赵沉舟打断阿姜:“行了,走吧。”扭头对赵四喜说:“别她听胡说。也未必就有这么凶险。这件事你只当不知道便可以。”见她惶惶然,也不由得温和下来:“有阿兄在呢。会查清楚的。你不要怕。”想到刚才自己全然忘记把她解绑,更是愧疚。
赵四喜飞快了拉袖子抹了一下眼睛,用力点点头:“恩。你们快回去吧,别被人发现了。阿兄放心,我不会露出马脚的。”
离开了赵四喜的院子,两人顺着长道贴在墙下阴影中走动。
大府寂寥,根本没见着一个人。显得有些死气沉沉的。
赵沉舟走在她身后,看着她头上的红头绳一甩一甩,忍不住要说她:“你与她说那些,吓唬她干什么?”
“这是她事,是她父母的事,她自然应该知道。”阿姜十分理直气壮:“我看她傻傻的,我们说什么,她就听什么。固然你是她阿兄,可这言听计从一点也没任何怀疑的样子,跟小白兔似的。总不是家里人,觉得她什么也不必知道,才养成这样。这有什么好的?被人杀了都不知道怎么死的。我是叫她知道知道,人世间的诡秘,把皮紧起来。免得傻呵呵地害人害己。我是为她好才说的。也就是看在你的面子。要是别人,我才不理呢。”
赵沉舟到不好说什么。只嘀咕:“你最会说话。鬼话也说得和真的一样。”
正说着,前面的阿姜走一走猛地停下来。
赵沉舟一脚便踩在她后跟上,把鞋子都踩下来了。
她痛得缩脚:“你看着路呀。”
“你突然停下来干什么?”赵沉舟无语,跑去把她鞋子捡过来塞给她。
“我是在想,赵氏中,是只有你能看见这颂字,还是每个赵氏子弟都能看见呢?”
赵沉舟想了想摇头:“我不知道。”
但阿姜思考了一下,说:“大约不是每个人都能看见。不然早就传得沸沸扬扬,连仆役都知道了。所以……或许,连你能看见都是意外。”

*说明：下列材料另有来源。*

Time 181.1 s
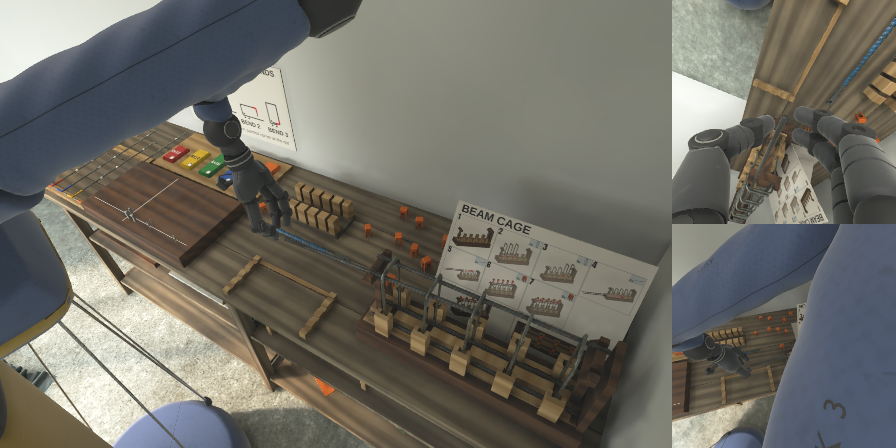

“那么,我所预见的那段‘未来’中,我既然没有沉睡的病,一直与阿妹朝夕相处,很难不知道这个东西存在吧,毕竟我阿妹,受到惊吓这颂字就会出现了。我发现这个东西之后,必然是问过家里人。就算问的不是赵宁男,事情也会说到赵宁男那里去。当时会怎么回答我的呢。我怎么会听她的话隐瞒下来不四处打听,向人询问呢?”
“敷衍几句还不容易?类似于妹妹体弱,需得大颂字守护。再免她害怕你不要说破之类。我听说守护颂字是不能原封不动地随便画给别人看的,不然容易被人找出破绽,对被守护的人不利。赵宁男要是这么说……”阿姜想了想,这么回答道:“如果她这么说,也是说得通的。”
“怎么说得通?这颂法一看就不是大颂字守护之类的东西。不是这么画的。”
“可你第一次看到的时候,肯定年纪很小。根本没有这么多见识,你哪知道是不是?若是你只在幼时见过少少的一二次,从此以后,赵宁男发现你能看见,便以你妹妹身体不好的理由,将赵四喜严格看护起来,颂字没有什么机会显现了。时日久长的,你也记不得是些什么字,怎么写吧?”
阿姜说完,若有所 思,负手站在墙下沉吟了一下,说:“你必然是后来才知道,赵宁男说的不是实话。我猜,是你见到那位小娘子之后。有机会重新看到颂字。才察觉微妙的异样,把她送走之后,他心中多少有些怀疑,开始追查。以至于被不想你追查下去的人暗算。”
“你觉得是赵宁男?”赵沉舟问。
阿姜摇头:“以上种种,不过是我的推测。只以这些推测来判定她是黑手,太武断了。还要有更多的实证。”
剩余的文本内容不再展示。